Así que, contrario a la opinión popular, veamos a la envidia como una luz que nos muestra lo que queremos. Nos permite darnos cuenta de algunos de nuestros deseos cuando a veces ni siquiera los habíamos pensado. Sorprendemos a nosotros mismos anhelando lo que alguien más tiene, no debería de asustarnos. Más bien, hay que reconocerlo y utilizarlo como motivación para fijar nuestras metas y aspiraciones, o por lo menos…para conocernos mejor.

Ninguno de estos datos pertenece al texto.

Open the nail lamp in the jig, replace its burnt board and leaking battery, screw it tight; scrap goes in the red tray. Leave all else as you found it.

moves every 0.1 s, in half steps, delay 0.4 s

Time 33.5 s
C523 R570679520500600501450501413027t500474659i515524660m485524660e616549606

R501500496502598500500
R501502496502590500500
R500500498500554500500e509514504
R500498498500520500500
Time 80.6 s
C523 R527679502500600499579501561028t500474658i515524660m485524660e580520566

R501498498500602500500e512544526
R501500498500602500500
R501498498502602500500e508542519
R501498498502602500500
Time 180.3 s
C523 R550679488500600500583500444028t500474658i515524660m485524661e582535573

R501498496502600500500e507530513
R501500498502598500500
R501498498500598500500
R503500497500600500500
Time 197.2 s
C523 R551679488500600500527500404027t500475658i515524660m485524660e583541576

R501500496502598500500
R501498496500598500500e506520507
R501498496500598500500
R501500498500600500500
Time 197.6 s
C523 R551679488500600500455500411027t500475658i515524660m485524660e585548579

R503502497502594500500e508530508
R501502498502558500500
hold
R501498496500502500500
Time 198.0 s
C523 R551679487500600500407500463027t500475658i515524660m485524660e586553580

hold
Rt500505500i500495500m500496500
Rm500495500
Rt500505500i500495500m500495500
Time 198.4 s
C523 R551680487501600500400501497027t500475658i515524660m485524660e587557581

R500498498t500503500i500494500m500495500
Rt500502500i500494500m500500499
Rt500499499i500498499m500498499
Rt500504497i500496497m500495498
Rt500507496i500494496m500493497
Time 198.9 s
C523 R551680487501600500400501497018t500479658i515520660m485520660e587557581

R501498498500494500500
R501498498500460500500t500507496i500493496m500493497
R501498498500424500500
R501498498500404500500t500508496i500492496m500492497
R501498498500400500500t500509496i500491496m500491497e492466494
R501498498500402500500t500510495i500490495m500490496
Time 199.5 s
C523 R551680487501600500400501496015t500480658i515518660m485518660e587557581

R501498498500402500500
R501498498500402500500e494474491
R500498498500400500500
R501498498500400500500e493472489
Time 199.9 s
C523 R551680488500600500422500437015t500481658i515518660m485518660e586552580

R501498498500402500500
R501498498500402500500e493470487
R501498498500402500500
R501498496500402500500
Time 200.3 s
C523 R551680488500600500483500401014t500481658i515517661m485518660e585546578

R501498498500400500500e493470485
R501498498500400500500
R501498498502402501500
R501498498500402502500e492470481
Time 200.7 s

Opinión popular: No seas una víctima.

Hay personas que han decidido adoptar como su pasatiempo favorito el preguntarse por qué otros tienen lo que ellos no. Tampoco hay que colocarse en la posición de víctima y envidiar las dichas de las demás personas sin tratar de hacer nada respecto a nuestra propia vida. Es decir, si sientes envidia y no tomas acción sobre esto, el problema no es esa persona “suertuda” que lo tiene todo, sino tú. Solo eres tú quejándote de tus carencias cuando podrías estar agradecido por lo que tienes; y lamentándote de tus problemas cuando podrías estar haciendo algo por solucionarlos.

Olvídate de frases como “siempre me paso lo malo a mí” o “¿Por qué otras personas son (felices/ricas/guapas/lo que sea que te de envidia) y yo no?”. No te tires para que te levanten. A nadie le gustan las víctimas.

Para finalizar, te propongo un pequeño reto: la próxima vez que sientas envidia, aprovecha y reflexiona porqué. ¿Qué despertó ese sentimiento en ti? ¿Qué es lo que realmente quieres?

En lugar de experimentar la envidia como mal rollo hacia otra persona, cambia tu esquema y agradécele (aunque sea solo mentalmente), porque sin proponérselo, te está mostrando un camino que muy probablemente debes seguir.

4 comments

  1. mila.petkova says:

    Muchas gracias, Sergio, por tu comentario.
    Me alegro que la pagina te ha gustado 🙂 seguiremos a escribir articulos como estos cada semana, espero que te interesaran.

    Un saludo.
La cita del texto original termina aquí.